I would like to convert it to a cartesian image, with the origin (centre) on x=2143, y=2091, in the cartesian space. ( I dont care about the grayscale values, i just want the pixels that were 1 on my polar image to keep being 1 on my cartesian image)
Im an trying to use the PolarToIm functiont avalible on File Exchange but I dont know anything about the size scale factor and how i should modify it to apply it to my image ( I think the creator had an image where the dimensions of his image were odd for example)
Edit: Function is working fine for my image but it takes too long for my image (around 7 hours). Does anyone know how to improve the efficiency of this code? Maybe introducing the interpolation or vectorising?
function imR = PolarToIm (imP, rMin, rMax, Mr, Nr)
% POLARTOIM converts polar image to rectangular image.
%
% V0.1 16 Dec, 2007 (Created) Prakash Manandhar, pmanandhar@umassd.edu
%
% This is the inverse of ImToPolar. imP is the polar image with M rows and
% N columns of data (double data between 0 and 1).
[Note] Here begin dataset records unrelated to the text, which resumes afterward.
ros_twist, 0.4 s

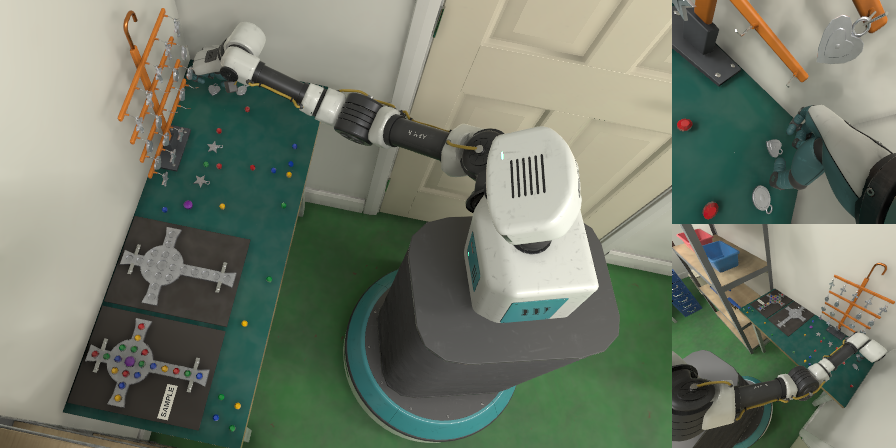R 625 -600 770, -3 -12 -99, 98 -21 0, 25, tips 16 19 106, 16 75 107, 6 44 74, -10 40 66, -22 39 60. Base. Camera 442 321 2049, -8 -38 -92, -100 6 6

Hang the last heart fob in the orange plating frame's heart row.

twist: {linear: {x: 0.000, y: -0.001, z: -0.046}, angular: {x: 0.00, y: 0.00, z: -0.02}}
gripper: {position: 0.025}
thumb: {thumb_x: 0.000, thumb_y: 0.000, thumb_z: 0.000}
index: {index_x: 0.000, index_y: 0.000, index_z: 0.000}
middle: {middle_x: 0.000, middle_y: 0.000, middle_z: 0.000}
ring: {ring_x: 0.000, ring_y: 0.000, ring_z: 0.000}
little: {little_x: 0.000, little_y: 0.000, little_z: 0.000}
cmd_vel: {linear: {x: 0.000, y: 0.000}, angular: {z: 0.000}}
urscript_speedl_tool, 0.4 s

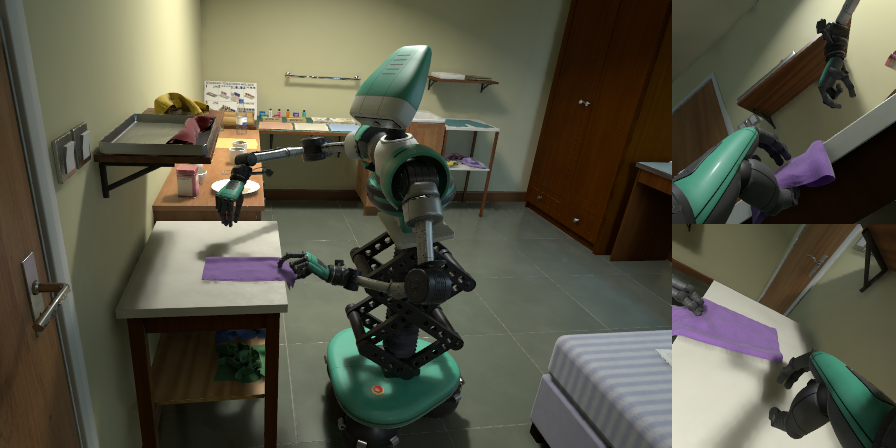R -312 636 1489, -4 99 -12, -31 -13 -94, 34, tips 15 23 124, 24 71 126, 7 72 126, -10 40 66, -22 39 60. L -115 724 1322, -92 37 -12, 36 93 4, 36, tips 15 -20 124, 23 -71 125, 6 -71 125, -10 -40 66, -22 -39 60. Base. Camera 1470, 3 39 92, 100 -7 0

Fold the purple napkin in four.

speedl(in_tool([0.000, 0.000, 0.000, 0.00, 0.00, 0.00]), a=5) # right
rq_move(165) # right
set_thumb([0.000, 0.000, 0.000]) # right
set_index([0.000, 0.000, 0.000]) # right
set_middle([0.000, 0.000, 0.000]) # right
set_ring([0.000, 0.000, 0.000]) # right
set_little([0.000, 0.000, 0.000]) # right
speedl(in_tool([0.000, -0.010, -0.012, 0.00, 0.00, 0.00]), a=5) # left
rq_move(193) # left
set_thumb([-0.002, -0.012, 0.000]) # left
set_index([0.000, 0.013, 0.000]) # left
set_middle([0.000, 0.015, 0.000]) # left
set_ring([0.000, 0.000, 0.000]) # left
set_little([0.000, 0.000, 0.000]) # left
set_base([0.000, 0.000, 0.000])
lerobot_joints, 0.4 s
M is the number of
% samples along the radius from rMin to rMax (which are between 0 and 1 and
% rMax > rMin). Mr and Nr are the number of pixels in the rectangular
% domain. The center of the image is assumed to be the origin for the polar
% co-ordinates, and half the width of the image corresponds to r = 1.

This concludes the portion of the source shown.